Probably most significantly was a neighbor of mine who I first came to know when I was probably three or four years old. His name was Dr. Cato – Dr. Laslo Cato. And he was a microbiologist. He was a scientist who worked for many, many years . . . I first got to know him when he was in his seventies, so he spent most of his adult life working on leprosy, and working with the WHO and other bodies around the world on global health issues. And I think the things . . . And so I guess I first encountered science with him in our shared backyard. And I would see him planting beets, beans, or bringing this tree that only grew in certain parts of the world for the first time to Canada and train it – naturalize it to the conditions in our . . . you know in our backyard in Montreal. The thing that was significant though was his . . . his emphasis in his own life and in his wife’s life who was a concert pianist.

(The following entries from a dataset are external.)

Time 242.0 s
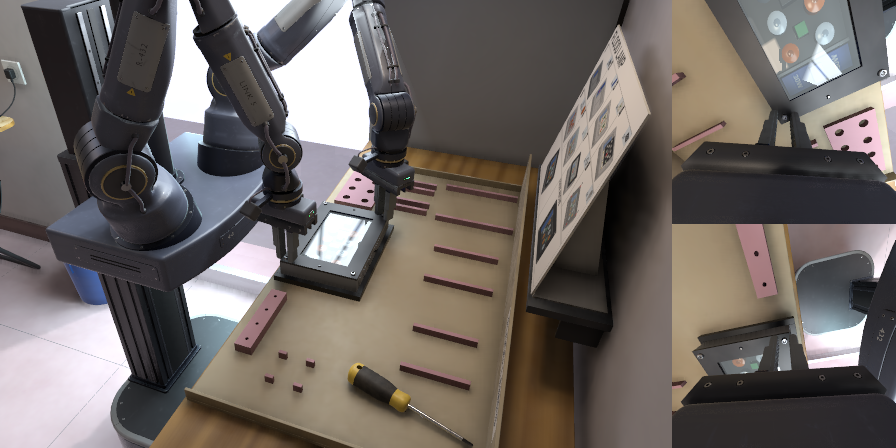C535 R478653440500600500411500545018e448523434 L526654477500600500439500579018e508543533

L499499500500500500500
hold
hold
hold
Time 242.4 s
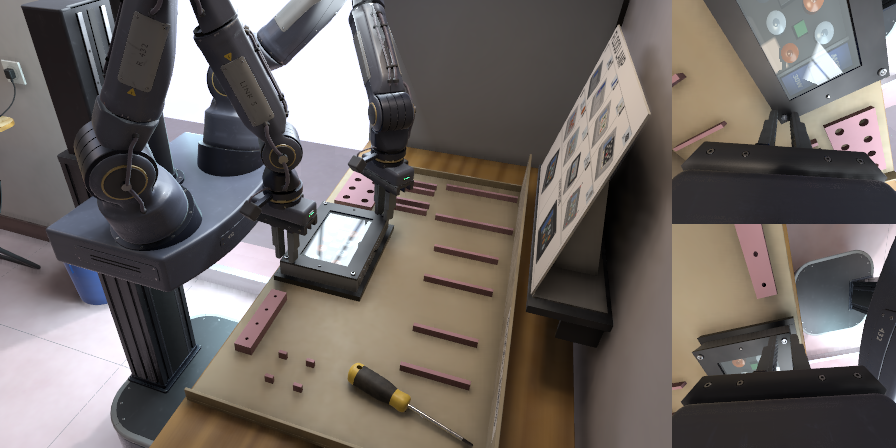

And they had to come to Canada from Europe . . . from Eastern Europe years earlier. The kind of emphasis that they placed on other things in life . . . They were both passionate about science, but she was a concert pianist. He loved classical music. He gardened. She painted. They had beautiful collection of antiques; was as interested in sort of the history of science and the philosophy of science as the practice of science; sort of a technological dimension of science; spoke about world issues in the context of the science. And so my first encounter with a scientist was, in fact, with this truly renaissance-like man who saw science more as a lens through which to view culture as opposed to purely an academic subject matter.